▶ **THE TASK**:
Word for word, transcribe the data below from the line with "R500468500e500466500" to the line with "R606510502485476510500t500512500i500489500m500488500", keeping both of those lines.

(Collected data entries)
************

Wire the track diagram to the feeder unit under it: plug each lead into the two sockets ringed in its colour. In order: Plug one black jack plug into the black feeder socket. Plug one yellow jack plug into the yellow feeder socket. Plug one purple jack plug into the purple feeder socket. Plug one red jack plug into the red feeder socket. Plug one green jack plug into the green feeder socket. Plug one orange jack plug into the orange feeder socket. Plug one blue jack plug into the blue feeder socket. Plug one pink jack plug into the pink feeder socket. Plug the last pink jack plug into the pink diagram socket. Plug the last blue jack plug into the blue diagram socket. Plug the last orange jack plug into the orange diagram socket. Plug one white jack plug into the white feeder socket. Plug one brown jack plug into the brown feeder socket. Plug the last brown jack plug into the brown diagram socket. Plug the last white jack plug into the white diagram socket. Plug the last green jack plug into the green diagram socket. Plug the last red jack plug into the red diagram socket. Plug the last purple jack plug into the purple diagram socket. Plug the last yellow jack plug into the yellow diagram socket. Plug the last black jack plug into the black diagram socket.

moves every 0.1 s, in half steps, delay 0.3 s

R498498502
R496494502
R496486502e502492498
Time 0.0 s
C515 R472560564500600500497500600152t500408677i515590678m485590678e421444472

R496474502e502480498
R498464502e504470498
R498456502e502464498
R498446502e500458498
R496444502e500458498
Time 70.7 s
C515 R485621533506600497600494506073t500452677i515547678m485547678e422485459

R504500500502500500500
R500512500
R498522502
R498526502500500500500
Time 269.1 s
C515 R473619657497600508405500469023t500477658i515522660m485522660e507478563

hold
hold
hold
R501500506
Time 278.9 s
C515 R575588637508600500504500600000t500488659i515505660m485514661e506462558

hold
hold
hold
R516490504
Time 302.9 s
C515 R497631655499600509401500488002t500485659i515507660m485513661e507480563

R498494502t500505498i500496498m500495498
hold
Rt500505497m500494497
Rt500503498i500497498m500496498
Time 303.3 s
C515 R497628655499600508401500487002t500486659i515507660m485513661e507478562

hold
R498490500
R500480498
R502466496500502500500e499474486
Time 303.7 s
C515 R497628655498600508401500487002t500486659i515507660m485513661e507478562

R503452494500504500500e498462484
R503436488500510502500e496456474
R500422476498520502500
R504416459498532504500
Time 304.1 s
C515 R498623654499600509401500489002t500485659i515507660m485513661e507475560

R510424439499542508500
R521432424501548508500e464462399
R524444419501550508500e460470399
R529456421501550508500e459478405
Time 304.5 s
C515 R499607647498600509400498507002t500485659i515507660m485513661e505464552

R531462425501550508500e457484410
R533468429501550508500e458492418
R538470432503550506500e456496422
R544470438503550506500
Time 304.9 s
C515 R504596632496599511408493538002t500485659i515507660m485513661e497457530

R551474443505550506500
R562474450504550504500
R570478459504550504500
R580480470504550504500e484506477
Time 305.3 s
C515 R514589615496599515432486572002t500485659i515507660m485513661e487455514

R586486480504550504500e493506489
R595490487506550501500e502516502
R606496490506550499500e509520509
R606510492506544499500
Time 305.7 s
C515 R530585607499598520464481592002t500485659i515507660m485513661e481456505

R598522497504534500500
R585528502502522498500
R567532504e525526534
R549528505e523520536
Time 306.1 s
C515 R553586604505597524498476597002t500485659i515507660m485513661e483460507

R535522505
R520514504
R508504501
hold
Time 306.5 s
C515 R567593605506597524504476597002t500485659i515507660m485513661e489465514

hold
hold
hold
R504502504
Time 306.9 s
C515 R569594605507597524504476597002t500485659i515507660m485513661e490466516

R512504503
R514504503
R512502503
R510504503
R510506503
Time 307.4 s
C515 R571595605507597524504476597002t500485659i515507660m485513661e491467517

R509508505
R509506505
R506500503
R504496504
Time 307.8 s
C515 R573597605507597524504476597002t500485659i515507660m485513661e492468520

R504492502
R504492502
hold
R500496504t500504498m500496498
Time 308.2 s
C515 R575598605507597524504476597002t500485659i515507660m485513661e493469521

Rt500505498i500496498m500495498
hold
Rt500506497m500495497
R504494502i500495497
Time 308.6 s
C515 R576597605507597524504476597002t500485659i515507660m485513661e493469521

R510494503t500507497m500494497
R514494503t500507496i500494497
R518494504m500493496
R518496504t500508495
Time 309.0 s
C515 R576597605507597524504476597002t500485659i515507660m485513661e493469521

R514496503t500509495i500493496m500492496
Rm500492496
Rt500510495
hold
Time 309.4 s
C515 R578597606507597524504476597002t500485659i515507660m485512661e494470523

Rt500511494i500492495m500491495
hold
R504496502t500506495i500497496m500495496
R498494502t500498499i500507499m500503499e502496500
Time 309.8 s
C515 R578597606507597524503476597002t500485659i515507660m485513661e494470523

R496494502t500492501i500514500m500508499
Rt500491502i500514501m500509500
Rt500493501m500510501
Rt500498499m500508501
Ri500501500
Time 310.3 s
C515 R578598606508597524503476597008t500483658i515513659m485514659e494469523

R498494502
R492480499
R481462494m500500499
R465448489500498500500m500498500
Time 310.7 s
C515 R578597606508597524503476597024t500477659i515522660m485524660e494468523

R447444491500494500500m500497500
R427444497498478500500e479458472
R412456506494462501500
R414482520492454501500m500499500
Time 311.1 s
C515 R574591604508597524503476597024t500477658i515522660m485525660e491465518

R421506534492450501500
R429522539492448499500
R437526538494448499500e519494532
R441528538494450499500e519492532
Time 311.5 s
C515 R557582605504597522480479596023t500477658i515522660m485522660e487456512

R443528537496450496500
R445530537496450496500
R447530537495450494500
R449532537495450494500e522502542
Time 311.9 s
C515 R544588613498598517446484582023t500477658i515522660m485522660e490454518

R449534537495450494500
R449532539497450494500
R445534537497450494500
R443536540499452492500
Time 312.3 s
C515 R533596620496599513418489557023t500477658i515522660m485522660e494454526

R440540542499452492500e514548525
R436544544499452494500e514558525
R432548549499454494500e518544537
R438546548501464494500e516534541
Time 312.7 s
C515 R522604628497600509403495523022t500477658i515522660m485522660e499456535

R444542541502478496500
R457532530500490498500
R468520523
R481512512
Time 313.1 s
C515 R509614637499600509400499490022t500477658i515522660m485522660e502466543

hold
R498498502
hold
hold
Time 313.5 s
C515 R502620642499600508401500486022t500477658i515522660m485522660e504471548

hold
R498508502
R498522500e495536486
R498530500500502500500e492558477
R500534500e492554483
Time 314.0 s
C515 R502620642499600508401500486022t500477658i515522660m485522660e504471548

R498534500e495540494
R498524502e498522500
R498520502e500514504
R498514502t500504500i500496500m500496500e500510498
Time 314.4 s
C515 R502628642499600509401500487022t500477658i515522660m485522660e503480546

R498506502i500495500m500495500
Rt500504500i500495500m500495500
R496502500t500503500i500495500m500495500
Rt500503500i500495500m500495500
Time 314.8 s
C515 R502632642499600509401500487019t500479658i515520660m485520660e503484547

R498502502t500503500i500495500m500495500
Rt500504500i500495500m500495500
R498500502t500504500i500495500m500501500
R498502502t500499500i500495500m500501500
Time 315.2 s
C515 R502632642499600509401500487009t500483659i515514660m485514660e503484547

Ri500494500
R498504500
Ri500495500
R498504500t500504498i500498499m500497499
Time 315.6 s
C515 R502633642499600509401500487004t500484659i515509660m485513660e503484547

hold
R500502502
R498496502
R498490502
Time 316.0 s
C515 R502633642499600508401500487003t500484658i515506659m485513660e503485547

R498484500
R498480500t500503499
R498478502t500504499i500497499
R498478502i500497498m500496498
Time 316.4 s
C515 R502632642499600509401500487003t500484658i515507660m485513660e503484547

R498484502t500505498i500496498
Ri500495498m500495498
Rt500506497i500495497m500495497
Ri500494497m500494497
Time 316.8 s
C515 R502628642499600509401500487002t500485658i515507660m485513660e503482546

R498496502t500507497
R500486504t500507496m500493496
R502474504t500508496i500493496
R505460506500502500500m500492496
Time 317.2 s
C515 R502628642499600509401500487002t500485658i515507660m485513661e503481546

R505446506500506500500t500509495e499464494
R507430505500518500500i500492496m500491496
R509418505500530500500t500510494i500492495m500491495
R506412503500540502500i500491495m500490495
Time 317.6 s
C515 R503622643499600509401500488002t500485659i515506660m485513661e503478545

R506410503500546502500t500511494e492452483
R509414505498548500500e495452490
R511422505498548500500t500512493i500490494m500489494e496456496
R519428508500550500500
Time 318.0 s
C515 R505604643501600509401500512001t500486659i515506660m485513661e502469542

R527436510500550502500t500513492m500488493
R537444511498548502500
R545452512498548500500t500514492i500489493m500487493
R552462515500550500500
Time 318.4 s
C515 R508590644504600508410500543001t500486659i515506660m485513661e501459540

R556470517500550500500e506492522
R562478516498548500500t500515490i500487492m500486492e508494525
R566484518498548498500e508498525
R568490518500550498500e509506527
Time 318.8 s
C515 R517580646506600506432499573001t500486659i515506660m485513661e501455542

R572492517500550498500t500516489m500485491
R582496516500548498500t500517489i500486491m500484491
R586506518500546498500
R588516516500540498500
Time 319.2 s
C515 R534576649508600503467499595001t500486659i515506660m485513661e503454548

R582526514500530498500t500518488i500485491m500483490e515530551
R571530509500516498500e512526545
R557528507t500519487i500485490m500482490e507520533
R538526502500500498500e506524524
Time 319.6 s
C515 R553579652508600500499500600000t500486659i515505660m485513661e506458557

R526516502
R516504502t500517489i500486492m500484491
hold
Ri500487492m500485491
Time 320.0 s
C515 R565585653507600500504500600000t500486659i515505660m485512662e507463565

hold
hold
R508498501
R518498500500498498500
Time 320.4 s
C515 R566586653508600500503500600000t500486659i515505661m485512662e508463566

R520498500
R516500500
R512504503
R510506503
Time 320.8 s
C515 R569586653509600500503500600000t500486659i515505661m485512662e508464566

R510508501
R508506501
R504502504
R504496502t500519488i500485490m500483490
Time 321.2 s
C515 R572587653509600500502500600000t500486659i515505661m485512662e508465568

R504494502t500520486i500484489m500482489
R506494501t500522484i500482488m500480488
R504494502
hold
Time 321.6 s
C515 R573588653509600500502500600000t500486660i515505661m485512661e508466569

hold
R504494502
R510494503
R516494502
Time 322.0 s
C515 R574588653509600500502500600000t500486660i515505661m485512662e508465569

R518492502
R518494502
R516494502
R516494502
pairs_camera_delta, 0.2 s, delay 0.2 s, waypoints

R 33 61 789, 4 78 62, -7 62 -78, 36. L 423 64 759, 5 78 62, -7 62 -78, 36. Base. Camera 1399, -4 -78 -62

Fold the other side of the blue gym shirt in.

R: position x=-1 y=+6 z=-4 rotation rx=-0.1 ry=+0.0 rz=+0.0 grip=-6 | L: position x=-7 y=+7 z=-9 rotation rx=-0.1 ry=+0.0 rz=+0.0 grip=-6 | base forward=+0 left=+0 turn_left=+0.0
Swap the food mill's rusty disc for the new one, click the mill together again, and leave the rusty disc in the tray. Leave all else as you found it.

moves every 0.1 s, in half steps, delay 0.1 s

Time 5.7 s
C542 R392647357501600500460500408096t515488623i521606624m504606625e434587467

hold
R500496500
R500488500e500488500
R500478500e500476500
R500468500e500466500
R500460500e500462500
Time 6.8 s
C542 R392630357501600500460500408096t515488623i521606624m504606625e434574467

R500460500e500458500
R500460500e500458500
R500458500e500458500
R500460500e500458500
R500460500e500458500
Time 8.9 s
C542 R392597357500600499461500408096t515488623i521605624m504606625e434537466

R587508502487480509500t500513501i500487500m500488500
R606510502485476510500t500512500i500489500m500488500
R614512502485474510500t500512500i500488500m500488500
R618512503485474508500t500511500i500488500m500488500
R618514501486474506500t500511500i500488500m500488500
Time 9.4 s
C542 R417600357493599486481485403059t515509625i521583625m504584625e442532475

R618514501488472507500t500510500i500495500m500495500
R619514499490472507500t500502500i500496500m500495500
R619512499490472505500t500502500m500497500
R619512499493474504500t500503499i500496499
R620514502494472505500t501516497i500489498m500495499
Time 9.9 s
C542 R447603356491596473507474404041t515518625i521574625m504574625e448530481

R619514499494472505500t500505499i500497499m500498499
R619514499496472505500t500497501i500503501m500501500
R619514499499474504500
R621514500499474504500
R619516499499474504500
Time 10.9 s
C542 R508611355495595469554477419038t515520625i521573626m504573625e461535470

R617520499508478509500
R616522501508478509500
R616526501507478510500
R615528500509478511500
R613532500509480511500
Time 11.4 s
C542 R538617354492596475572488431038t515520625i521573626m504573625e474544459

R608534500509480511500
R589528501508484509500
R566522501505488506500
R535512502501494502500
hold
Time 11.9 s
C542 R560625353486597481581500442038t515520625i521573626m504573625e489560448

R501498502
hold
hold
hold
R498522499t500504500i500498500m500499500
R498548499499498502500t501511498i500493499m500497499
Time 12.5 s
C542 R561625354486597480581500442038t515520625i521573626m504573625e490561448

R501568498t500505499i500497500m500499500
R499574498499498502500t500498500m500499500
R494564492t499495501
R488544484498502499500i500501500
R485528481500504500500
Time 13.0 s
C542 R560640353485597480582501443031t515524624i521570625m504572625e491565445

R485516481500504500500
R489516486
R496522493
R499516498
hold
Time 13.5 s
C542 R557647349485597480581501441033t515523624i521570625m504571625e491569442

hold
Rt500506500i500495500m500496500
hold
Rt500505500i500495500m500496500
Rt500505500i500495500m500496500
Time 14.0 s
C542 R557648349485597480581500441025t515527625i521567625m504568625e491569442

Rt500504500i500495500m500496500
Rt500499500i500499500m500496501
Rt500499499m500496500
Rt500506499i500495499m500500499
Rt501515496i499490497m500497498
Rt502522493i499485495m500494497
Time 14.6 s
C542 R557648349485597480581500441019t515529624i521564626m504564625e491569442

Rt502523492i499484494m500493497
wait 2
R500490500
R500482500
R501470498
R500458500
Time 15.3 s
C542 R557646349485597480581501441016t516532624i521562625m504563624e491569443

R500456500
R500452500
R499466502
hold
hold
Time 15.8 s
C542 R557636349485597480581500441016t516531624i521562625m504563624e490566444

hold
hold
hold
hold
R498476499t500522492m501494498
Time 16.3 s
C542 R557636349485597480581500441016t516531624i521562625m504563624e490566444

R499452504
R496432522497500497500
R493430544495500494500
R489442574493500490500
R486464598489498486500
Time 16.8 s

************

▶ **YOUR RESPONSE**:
R500468500e500466500
R500460500e500462500
Time 6.8 s
C542 R392630357501600500460500408096t515488623i521606624m504606625e434574467

R500460500e500458500
R500460500e500458500
R500458500e500458500
R500460500e500458500
R500460500e500458500
Time 8.9 s
C542 R392597357500600499461500408096t515488623i521605624m504606625e434537466

R587508502487480509500t500513501i500487500m500488500
R606510502485476510500t500512500i500489500m500488500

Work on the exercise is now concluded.